Writing Your First Business Plan
The best managed businesses see planning as a continuous activity in which they set both long-term and short-term objectives.
Having a good business plan should not be considered a straightjacket, but as a way of ensuring that everyday activities happen in a structured way. Well managed businesses will see a plan as a framework providing the ability to be flexible and responsive when opportunities arise, without being blown totally off course. Knowing that the bulk of your activities are performing according to plan will give you the freedom to explore those opportunities.
Regular monitoring of how a business is performing is also important to determine if goals and objectives are being met. Surveys of small and growing businesses suggest that those who plan are more likely to make a higher profit.
Ideally, you should write down the results of your planning process - though you may find that your plan is best summarised as a list of key objectives together with a budget. There may be occasions, however, when you have to explain the plan to a third party in order to demonstrate a proposed course of action for the business. This is particularly so if you are a startup and seeking financial support.

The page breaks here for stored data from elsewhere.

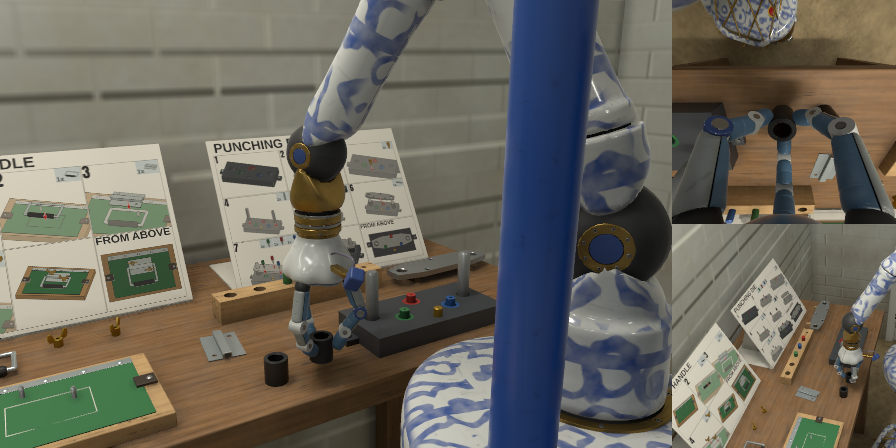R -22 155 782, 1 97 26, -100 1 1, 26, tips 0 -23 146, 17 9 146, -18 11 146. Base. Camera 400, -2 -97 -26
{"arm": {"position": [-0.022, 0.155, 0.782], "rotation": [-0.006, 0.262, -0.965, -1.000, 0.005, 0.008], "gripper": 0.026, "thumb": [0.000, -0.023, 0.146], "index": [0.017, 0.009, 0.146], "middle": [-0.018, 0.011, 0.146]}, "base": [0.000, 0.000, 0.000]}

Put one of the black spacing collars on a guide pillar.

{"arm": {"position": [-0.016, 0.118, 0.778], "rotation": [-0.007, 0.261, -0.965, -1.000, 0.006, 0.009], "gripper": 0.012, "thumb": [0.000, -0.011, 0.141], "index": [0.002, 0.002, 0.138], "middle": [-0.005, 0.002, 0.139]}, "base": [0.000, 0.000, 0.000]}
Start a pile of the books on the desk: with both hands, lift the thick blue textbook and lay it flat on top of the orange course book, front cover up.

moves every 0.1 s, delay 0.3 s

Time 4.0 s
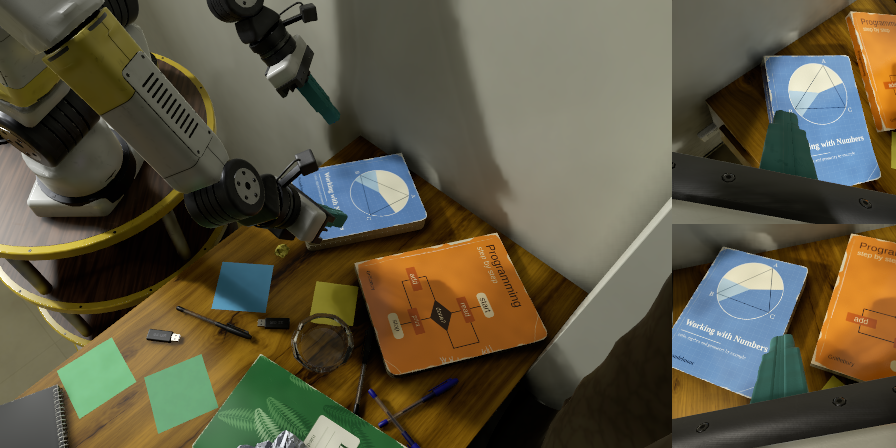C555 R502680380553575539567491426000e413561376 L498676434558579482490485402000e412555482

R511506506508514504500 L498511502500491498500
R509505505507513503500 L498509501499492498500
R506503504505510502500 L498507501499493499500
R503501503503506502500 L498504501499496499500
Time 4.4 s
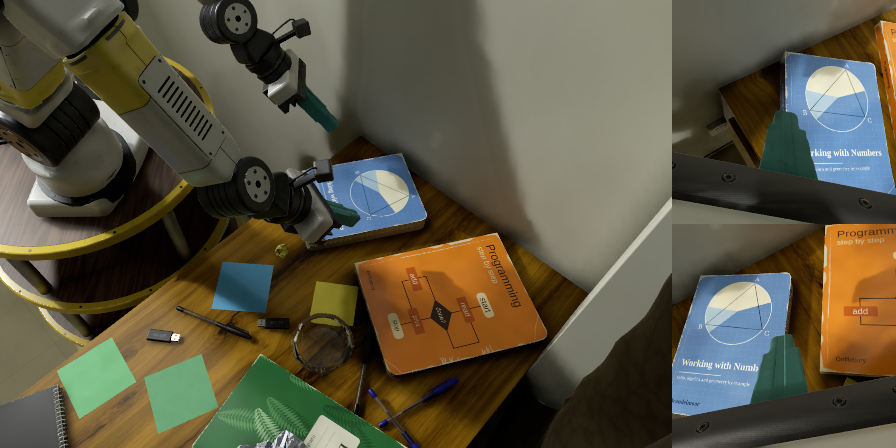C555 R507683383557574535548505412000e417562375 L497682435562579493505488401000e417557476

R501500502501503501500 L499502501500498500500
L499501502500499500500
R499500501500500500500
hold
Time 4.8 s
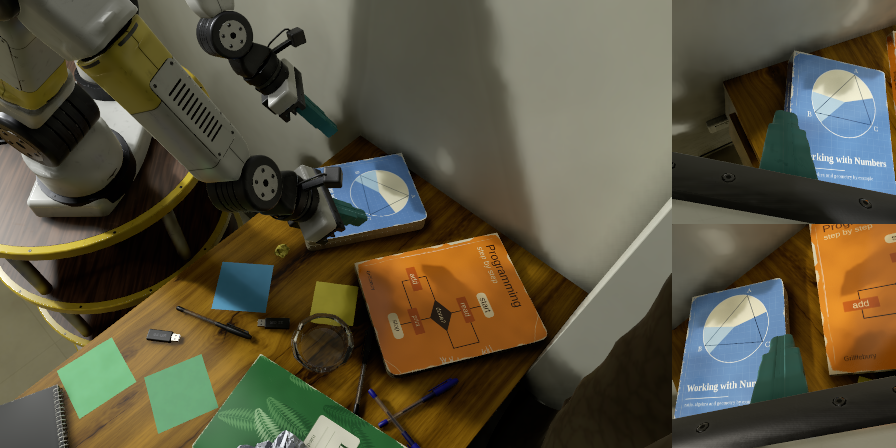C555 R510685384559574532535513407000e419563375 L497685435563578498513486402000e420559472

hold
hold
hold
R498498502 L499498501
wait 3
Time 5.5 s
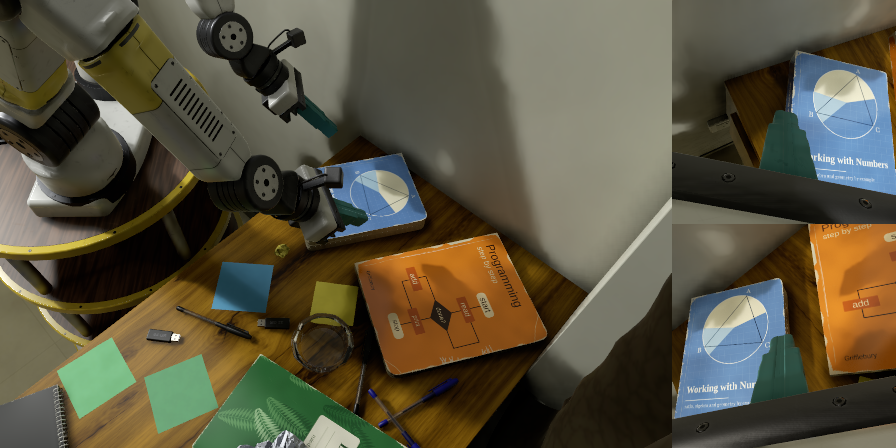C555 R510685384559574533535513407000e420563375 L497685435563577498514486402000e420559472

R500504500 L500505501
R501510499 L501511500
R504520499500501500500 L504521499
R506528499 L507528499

When a business is on top of its planning, it becomes a very straightforward process to summarise the different elements into a written plan. In the same way that a balance sheet gives a snapshot of the current financial position, a business plan should give an outline of the planning process.
“Planning is about preparing for the inevitable, pre-empting the undesirable and controlling the controllable.”
1. What business are you in?
What do you see as your business? Who are your key customers?